The number of occurrences of each of the elements in each of the contexts is counted and the results are put in table form, with the elements labeling the rows and the contexts labeling the columns. Up to this point it is about the same as keyword indexing, but now some clever math is applied to the values in the table (which form a matrix, by the way) so that the words and contexts all become points in a semantic vector space. Points that are close together in that space are somehow similar in meaning. This process is much like statistical factor analysis, particularly cluster analysis, or the operation of an artificial neural network.
One very important thing done by the mathematical transformation is that the data set is 'smoothed'. That is, some of the values in the matrix are changed so as to bring 'shapes' in the semantic space into better focus. This works in much the same way as the anti-aliasing algorithms that smooth out jagged lines on graphic displays. When done right (it's actually a little tricky), the result is similar to inferences made by people in associating words with topics. This inference is similar to the identification and labeling of concepts, and acts as an effective multiplier for learning in language.
Specifically, the method clusters elements and contexts into neighborhoods in semantic space. The smoothing effect means that elements that are close together are inferred to be likely found in contexts that other elements in that cluster (concept) appear in or other contexts that are semantically close to those contexts. For example, consider the elements 'porn' and 'pr0n' and a large number of Web articles (contexts) related to pornography. Some of the articles contain both terms (group A), some contain 'porn' but not 'pr0n' (group B), others 'pr0n' but not 'porn' (group C), and some contain neither element (group D).
Now a simple keyword search on 'porn' will return articles from group A and group B, but not C or D. Similarly for a search on 'pr0n'. A latent semantic analysis, however, will turn up articles from all four groups as a result of search on either one or both of 'porn' and 'pr0n'. It does that by creating a model of the latent semantic relationships among the elements, among the contexts, and between each element and context. This is similar in effect to the inference that if you are interested in articles that contain 'porn', you will also be interested in those that contain 'pr0n' and even many articles that fit the concept but contain neither word.
Note that in the above example, the element 'pr0n' isn't even a standard word. Other than what kinds of units are to serve as elements and contexts, LSA makes no linguistic assumptions and does not rely on any particular linguistic model, syntax or lexicon. It is thus fully applicable to any language, and can also be used in multilingual contexts without the need for translation.
The process
- Scan the set of texts (contexts) for words that appear at least once in at least one of the texts. Create a table of those words versus the contexts, with the table cell containing the number of occurrences of words in the contexts. This is the occurrence matrix.
- Weight the values for each word (i.e., each set of row values) to emphasize their relative importance to the individual contexts and to the set of contexts as a whole.

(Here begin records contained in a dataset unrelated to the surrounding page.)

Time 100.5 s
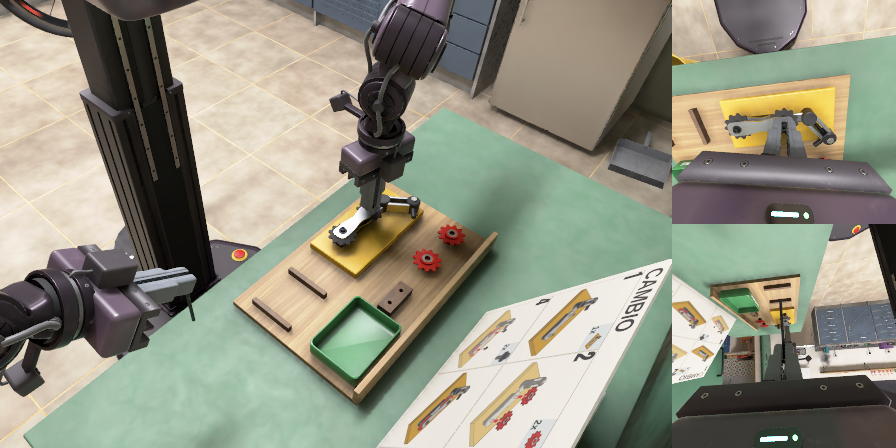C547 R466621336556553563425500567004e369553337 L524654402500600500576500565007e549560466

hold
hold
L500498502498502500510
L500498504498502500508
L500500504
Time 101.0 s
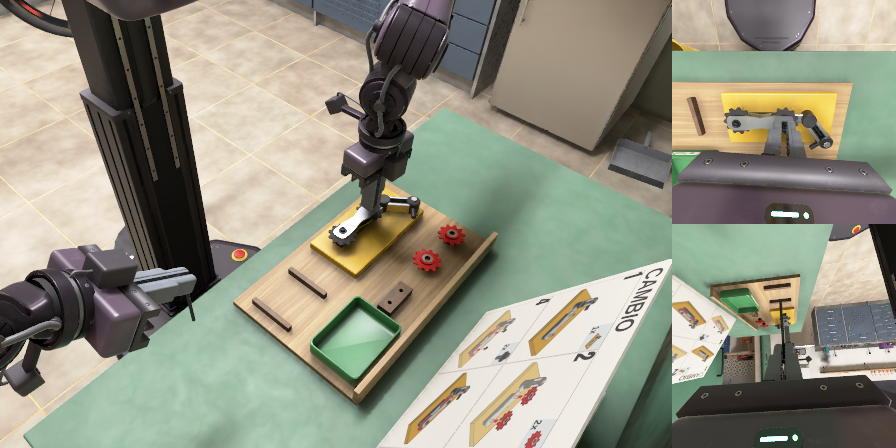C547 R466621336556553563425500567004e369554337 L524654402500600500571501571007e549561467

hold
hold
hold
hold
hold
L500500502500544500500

- Apply singular value decomposition to the matrix (table) of values to reduce the number of dimensions in the semantic space and produce a more focused value matrix of the same size.
The resulting table of values can be used as a set of indices of the relevance of the contexts to the respective words. It is important to note, however, that this process is not entirely automated. The third step, the SVD, involves a reduction in the number of dimensions of the vector space, but the success of the technique is sensitive to the final number of dimensions. There is an optimum number in each case, but there is still no algorithmic way to find that number.
Semantics without syntax
We can see that this approach is entirely semantic in nature. Words are associated with a kind of average of the sum of the word contexts in which they appear; no syntax or other language-dependent information is used. Words used primarily for syntactical structures that are not specific to a document's conceptual make-up are removed from consideration. In languages where the grammar includes word inflection, however, there may be many different word forms that have the same concept base. Examples include singular and plural nouns and part-of-speech conversions such as crux, crucify, crucifixion and crucifix. LSA will capture their semantic similarity only indirectly and incompletely. One way to remove this grammatical influence is to add stemming to the preprocessing to collapse the formal differences into single stem terms.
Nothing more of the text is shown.